Homeschooling in California is relatively easy...or at least as easy as some things in parenting are, remember, I did use the word "relatively". It is a lifestyle, and as easy or as hard as parenting 1 child or 3 children...(which actually left me in tears for a week, it was such a shock, I found parenting 2 children easy..but I am off the subject now..) Homeschooling is a lifestyle choice, it's going to be as easy or as hard as we live it, but my post is going to be more about the legal aspects of homeschooling in California, so, clear my throat..we will start again...

Homeschooling in California is relatively easy - what I mean by 'easy' is that you have no homeschool inspections, no approval, no coursework to turn in, no portfolios.

see, easy.

Now the technical stuff;

In California you have a few options for homeschooling...homeschooling by the name 'homeschooling' is not actually recognized in school law - your options to school your children at home will fall under these options:

1. register your homeschool as a private school based in the home. You will register your private school yearly with the state, go to California Homeschool Network's website for a really clear, legal explanation of this along with step by step instructions on how to register online. This used to be called (and is still in homeschool circles,) the R-4 option -since the form we used to fill out was called the R-4.

As a private school, there are a few regulations to follow, but no inspections, approval of your materials, no credentials needed. There are a few things you should do to keep your ducks in a row, California Homeschool network outlines these things-

California private school requirements

Education Code sections §48222, §48415, §33190, §51210 and §51220 set the criteria for a private school. The following legal requirements apply to all private schools regardless of size:

  1. The administrator of every private school must file an affidavit with the Superintendent of Public Instruction between October 1st and October 15th of each year.
  2. Private school instructors must be "capable of teaching." There is, however, no requirement in the CA Education Code that mandates that teachers in a private school setting hold a state teaching credential or have the equivalent training.
  3. The names and addresses, including city and street, of the faculty must be kept on file, as must a record of the educational qualifications of each instructor.
  4. Instruction must be in English.
  5. Instruction must be offered "in the several branches of study required to be taught in the public schools." The materials and methods you use to teach these areas are up to you. Subjects required are as follows:
    • Grades 1-6: English, math, social sciences, science, fine arts, health and phys ed.
    • Grades 7-12: All that is included in the above plus: foreign language, applied arts, vocational ed and drivers ed.

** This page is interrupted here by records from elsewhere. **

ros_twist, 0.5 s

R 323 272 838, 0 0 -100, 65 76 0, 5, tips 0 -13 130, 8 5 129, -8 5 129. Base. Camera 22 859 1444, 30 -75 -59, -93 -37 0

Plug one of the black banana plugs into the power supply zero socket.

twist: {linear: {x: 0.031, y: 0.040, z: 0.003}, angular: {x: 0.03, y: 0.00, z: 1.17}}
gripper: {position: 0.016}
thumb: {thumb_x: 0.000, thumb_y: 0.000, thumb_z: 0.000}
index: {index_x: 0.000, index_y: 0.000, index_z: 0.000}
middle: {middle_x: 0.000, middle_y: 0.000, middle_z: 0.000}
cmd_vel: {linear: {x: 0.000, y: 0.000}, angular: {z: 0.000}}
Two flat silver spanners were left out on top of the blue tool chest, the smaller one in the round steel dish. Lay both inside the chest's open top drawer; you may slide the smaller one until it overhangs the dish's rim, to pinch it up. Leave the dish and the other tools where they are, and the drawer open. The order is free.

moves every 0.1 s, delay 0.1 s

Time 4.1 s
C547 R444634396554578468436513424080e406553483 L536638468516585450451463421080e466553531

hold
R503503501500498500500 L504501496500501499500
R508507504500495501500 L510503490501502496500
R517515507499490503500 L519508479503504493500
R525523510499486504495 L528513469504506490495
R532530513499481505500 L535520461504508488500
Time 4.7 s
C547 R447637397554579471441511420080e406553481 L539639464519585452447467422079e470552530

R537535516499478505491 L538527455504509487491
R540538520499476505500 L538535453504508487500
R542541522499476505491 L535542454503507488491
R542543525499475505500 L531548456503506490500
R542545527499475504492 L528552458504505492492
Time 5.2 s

-California Homeschool Network website

go to California Homeschool Network for more great information and help*

(I tried to get all the correct information here for the R-4 option...but I'm afraid it looks more complicated then it really is...let me say, you file the R-4 once a year- electronically, it is a short document, asks things like the School name, site address, school administrator, number of students. -that is pretty much it, short and sweet. There is nothing else to file, not even attendance or proof of classes taught. Ca homeschool network walks you through making a file for those extra things like attendance or teacher capability because legally you would need them if challenged, but you do not ever turn things like that in, or get any kind of approval. The R-4 is registering your school, not asking for approval. I hoped that helped, a little.)

2. Join a private "umbrella" group, called PSP's (private school satellite program). These are private schools that for a fee will keep records for you and they- not you, file the R-4 with the state. Your kids will be attending this private school (which happens to have mostly home instruction). Some PSP's are bare bones, keep the grades and transcripts that you turn in, attendance and other records. Many PSP's offer this and more, such as help preparing your course of study for the year, recommending books, offering classes your kids can attend 1 or 2 days a week, playgroups, field trips and p.e. Some offer graduating ceramonies and social events such as prom. PSP's are all unique, ask around to find one that might fit your family.

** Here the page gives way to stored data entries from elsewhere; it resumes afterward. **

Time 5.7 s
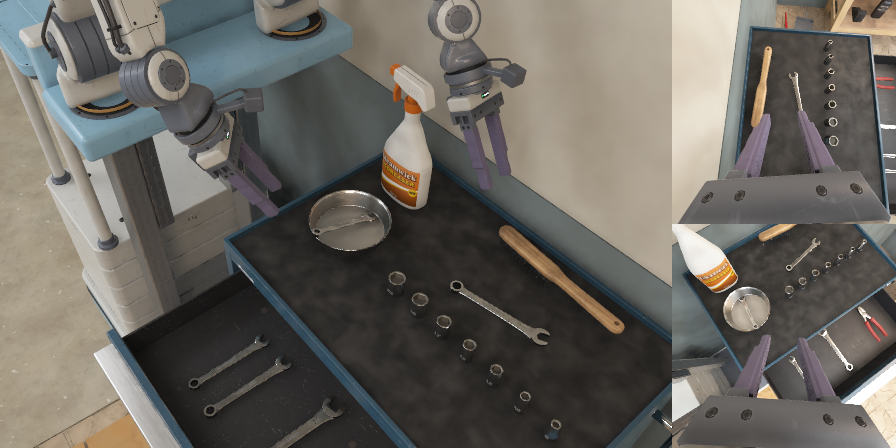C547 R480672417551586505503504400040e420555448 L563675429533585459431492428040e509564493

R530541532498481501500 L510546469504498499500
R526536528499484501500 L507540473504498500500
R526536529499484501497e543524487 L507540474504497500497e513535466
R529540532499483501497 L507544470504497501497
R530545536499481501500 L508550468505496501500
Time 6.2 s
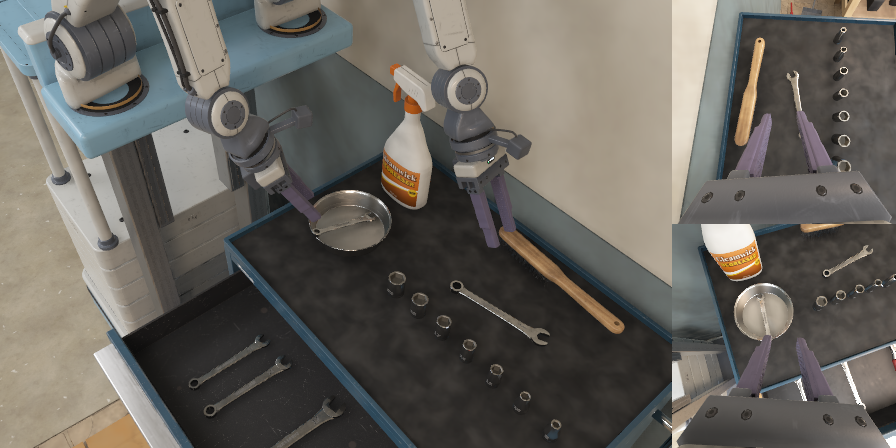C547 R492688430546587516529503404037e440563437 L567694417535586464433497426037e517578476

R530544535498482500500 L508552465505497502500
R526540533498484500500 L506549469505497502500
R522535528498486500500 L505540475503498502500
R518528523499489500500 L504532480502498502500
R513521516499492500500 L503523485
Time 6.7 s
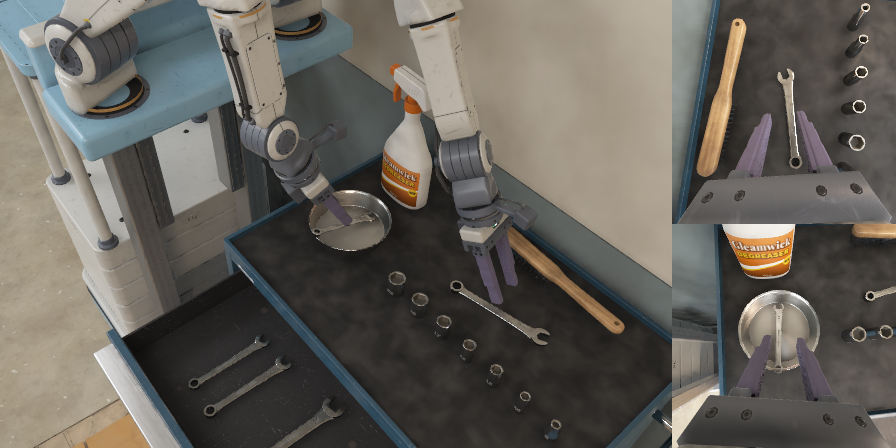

3. Homeschool under the "tutor" requirement. Under this option, the teacher must be credentialed for the ages and courses of study for the child/children. There are also special rules about hours of instruction. I've heard that most credentialed teacher-parents find the R-4 option simpler, even if they hold a credential.

4. Enroll in a public charter school that is set up for instruction in the home. These charter schools usually offer support by supplying materials, paying for special classes and having a credentialed teacher meet with the students at specific times. Charter schools vary in how much freedom they let the parent have in choice of course of study and use of materials, some may give 4 math options to choose from while some may let you choose how you want to teach math. Some charters offer classes on-site, some do not. If you are looking at a charter school, it can be helpful to ask on a homeschool message board about others experiences with them. Some new homeschoolers are more comfortable with a more "school at home" approach of some charter schools, while some, such as myself- prefer a more hands off approach. All charter schools require that the students participate in yearly state testing.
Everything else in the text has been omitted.